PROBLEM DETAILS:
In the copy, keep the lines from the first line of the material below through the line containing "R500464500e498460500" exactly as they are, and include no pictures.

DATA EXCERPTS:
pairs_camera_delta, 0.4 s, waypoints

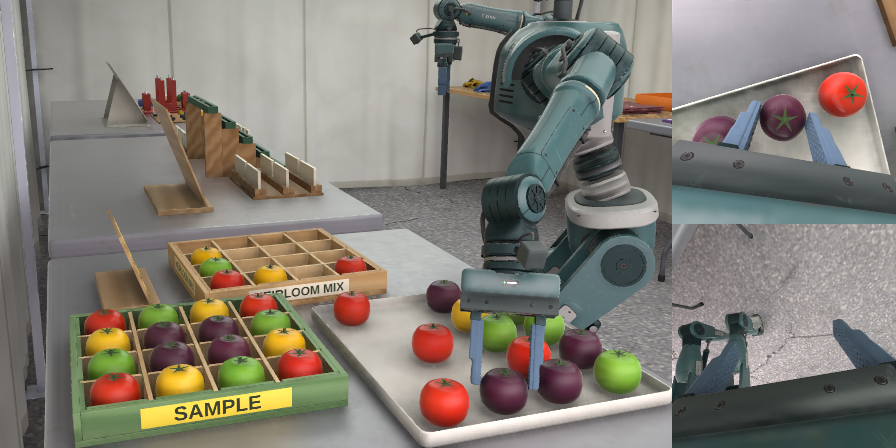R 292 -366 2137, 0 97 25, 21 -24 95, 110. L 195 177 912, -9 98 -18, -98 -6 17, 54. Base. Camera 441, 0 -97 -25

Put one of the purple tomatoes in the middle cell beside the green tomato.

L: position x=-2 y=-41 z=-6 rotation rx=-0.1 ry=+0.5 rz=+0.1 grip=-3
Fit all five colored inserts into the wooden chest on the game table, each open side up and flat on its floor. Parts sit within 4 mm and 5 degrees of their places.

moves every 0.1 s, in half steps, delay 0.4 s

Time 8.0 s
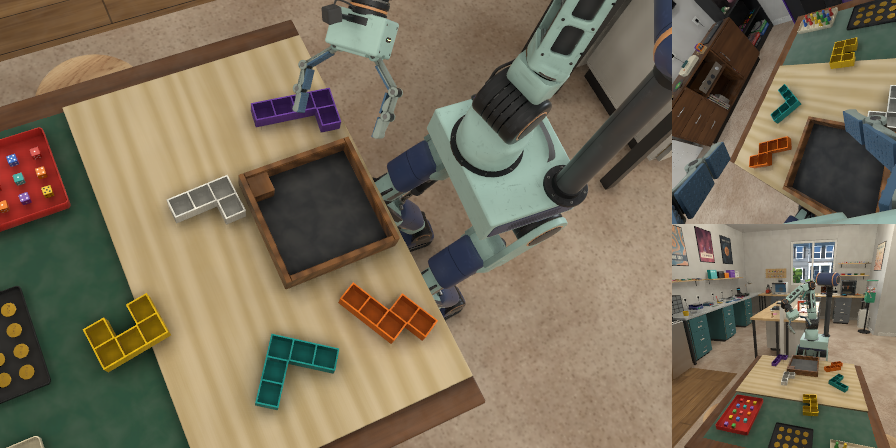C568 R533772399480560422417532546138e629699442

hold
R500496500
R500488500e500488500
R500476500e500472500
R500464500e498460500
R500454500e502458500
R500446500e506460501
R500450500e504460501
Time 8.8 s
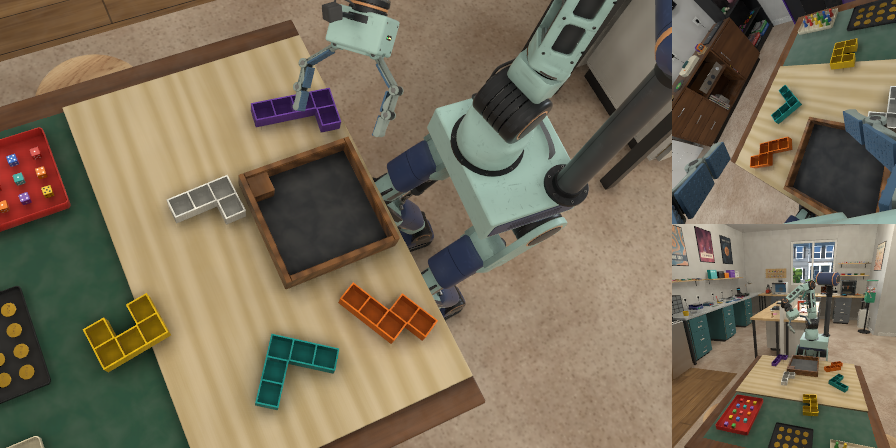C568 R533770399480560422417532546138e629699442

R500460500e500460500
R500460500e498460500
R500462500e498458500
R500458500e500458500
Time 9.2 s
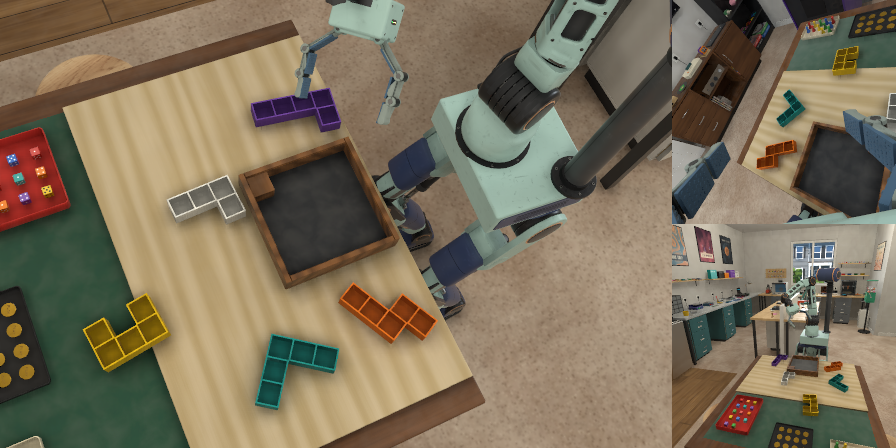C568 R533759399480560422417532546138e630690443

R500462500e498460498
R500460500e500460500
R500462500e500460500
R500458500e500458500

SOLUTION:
pairs_camera_delta, 0.4 s, waypoints

R 292 -366 2137, 0 97 25, 21 -24 95, 110. L 195 177 912, -9 98 -18, -98 -6 17, 54. Base. Camera 441, 0 -97 -25

Put one of the purple tomatoes in the middle cell beside the green tomato.

L: position x=-2 y=-41 z=-6 rotation rx=-0.1 ry=+0.5 rz=+0.1 grip=-3
Fit all five colored inserts into the wooden chest on the game table, each open side up and flat on its floor. Parts sit within 4 mm and 5 degrees of their places.

moves every 0.1 s, in half steps, delay 0.4 s

Time 8.0 s
C568 R533772399480560422417532546138e629699442

hold
R500496500
R500488500e500488500
R500476500e500472500
R500464500e498460500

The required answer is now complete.